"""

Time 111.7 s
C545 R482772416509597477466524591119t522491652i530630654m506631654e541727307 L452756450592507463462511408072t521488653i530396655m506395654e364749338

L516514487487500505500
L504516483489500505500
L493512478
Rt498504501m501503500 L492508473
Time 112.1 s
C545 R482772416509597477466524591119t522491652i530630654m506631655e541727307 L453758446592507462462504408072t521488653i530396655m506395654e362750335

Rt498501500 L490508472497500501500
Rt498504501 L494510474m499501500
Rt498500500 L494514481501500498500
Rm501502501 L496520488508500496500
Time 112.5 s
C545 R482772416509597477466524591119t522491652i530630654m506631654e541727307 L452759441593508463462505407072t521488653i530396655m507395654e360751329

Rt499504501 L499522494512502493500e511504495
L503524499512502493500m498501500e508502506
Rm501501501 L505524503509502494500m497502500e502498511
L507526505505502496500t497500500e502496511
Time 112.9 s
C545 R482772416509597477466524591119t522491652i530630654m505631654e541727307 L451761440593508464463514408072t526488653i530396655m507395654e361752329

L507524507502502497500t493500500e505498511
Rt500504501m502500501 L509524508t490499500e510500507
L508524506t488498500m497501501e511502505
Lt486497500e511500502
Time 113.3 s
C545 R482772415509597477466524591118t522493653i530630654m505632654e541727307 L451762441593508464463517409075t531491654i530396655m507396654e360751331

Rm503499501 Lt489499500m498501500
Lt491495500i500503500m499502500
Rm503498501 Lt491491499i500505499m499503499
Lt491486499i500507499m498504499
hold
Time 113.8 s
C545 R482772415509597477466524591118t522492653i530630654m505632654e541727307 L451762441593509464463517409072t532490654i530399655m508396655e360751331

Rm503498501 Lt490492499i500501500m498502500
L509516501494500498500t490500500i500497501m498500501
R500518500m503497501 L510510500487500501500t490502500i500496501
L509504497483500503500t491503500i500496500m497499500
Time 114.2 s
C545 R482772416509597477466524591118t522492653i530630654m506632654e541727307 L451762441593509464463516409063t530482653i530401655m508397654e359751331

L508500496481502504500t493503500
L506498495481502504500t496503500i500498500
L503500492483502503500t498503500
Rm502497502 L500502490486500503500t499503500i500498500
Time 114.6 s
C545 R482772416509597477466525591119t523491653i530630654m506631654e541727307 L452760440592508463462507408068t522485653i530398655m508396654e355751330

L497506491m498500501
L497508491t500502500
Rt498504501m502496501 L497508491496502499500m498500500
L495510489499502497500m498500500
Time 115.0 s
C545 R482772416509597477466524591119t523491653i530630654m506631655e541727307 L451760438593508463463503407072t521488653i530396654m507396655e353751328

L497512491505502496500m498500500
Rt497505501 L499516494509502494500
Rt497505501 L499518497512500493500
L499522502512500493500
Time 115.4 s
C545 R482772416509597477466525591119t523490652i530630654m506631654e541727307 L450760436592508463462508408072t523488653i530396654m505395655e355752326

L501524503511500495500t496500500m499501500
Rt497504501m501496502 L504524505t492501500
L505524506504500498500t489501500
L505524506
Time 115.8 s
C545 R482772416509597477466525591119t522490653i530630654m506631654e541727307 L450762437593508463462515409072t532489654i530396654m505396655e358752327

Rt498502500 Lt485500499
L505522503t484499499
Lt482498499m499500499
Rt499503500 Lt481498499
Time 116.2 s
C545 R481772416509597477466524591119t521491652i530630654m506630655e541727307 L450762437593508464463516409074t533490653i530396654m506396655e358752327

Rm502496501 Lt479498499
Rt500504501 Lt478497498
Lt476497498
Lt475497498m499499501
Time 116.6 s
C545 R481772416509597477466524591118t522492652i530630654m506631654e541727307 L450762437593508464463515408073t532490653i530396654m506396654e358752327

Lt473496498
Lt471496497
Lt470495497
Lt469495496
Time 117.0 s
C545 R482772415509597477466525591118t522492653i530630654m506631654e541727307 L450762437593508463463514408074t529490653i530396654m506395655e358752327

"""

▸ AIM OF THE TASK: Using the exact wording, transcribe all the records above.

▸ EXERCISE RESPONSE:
Time 111.7 s
C545 R482772416509597477466524591119t522491652i530630654m506631654e541727307 L452756450592507463462511408072t521488653i530396655m506395654e364749338

L516514487487500505500
L504516483489500505500
L493512478
Rt498504501m501503500 L492508473
Time 112.1 s
C545 R482772416509597477466524591119t522491652i530630654m506631655e541727307 L453758446592507462462504408072t521488653i530396655m506395654e362750335

Rt498501500 L490508472497500501500
Rt498504501 L494510474m499501500
Rt498500500 L494514481501500498500
Rm501502501 L496520488508500496500
Time 112.5 s
C545 R482772416509597477466524591119t522491652i530630654m506631654e541727307 L452759441593508463462505407072t521488653i530396655m507395654e360751329

Rt499504501 L499522494512502493500e511504495
L503524499512502493500m498501500e508502506
Rm501501501 L505524503509502494500m497502500e502498511
L507526505505502496500t497500500e502496511
Time 112.9 s
C545 R482772416509597477466524591119t522491652i530630654m505631654e541727307 L451761440593508464463514408072t526488653i530396655m507395654e361752329

L507524507502502497500t493500500e505498511
Rt500504501m502500501 L509524508t490499500e510500507
L508524506t488498500m497501501e511502505
Lt486497500e511500502
Time 113.3 s
C545 R482772415509597477466524591118t522493653i530630654m505632654e541727307 L451762441593508464463517409075t531491654i530396655m507396654e360751331

Rm503499501 Lt489499500m498501500
Lt491495500i500503500m499502500
Rm503498501 Lt491491499i500505499m499503499
Lt491486499i500507499m498504499
hold
Time 113.8 s
C545 R482772415509597477466524591118t522492653i530630654m505632654e541727307 L451762441593509464463517409072t532490654i530399655m508396655e360751331

Rm503498501 Lt490492499i500501500m498502500
L509516501494500498500t490500500i500497501m498500501
R500518500m503497501 L510510500487500501500t490502500i500496501
L509504497483500503500t491503500i500496500m497499500
Time 114.2 s
C545 R482772416509597477466524591118t522492653i530630654m506632654e541727307 L451762441593509464463516409063t530482653i530401655m508397654e359751331

L508500496481502504500t493503500
L506498495481502504500t496503500i500498500
L503500492483502503500t498503500
Rm502497502 L500502490486500503500t499503500i500498500
Time 114.6 s
C545 R482772416509597477466525591119t523491653i530630654m506631654e541727307 L452760440592508463462507408068t522485653i530398655m508396654e355751330

L497506491m498500501
L497508491t500502500
Rt498504501m502496501 L497508491496502499500m498500500
L495510489499502497500m498500500
Time 115.0 s
C545 R482772416509597477466524591119t523491653i530630654m506631655e541727307 L451760438593508463463503407072t521488653i530396654m507396655e353751328

L497512491505502496500m498500500
Rt497505501 L499516494509502494500
Rt497505501 L499518497512500493500
L499522502512500493500
Time 115.4 s
C545 R482772416509597477466525591119t523490652i530630654m506631654e541727307 L450760436592508463462508408072t523488653i530396654m505395655e355752326

L501524503511500495500t496500500m499501500
Rt497504501m501496502 L504524505t492501500
L505524506504500498500t489501500
L505524506
Time 115.8 s
C545 R482772416509597477466525591119t522490653i530630654m506631654e541727307 L450762437593508463462515409072t532489654i530396654m505396655e358752327

Rt498502500 Lt485500499
L505522503t484499499
Lt482498499m499500499
Rt499503500 Lt481498499
Time 116.2 s
C545 R481772416509597477466524591119t521491652i530630654m506630655e541727307 L450762437593508464463516409074t533490653i530396654m506396655e358752327

Rm502496501 Lt479498499
Rt500504501 Lt478497498
Lt476497498
Lt475497498m499499501
Time 116.6 s
C545 R481772416509597477466524591118t522492652i530630654m506631654e541727307 L450762437593508464463515408073t532490653i530396654m506396654e358752327

Lt473496498
Lt471496497
Lt470495497
Lt469495496
Time 117.0 s
C545 R482772415509597477466525591118t522492653i530630654m506631654e541727307 L450762437593508463463514408074t529490653i530396654m506395655e358752327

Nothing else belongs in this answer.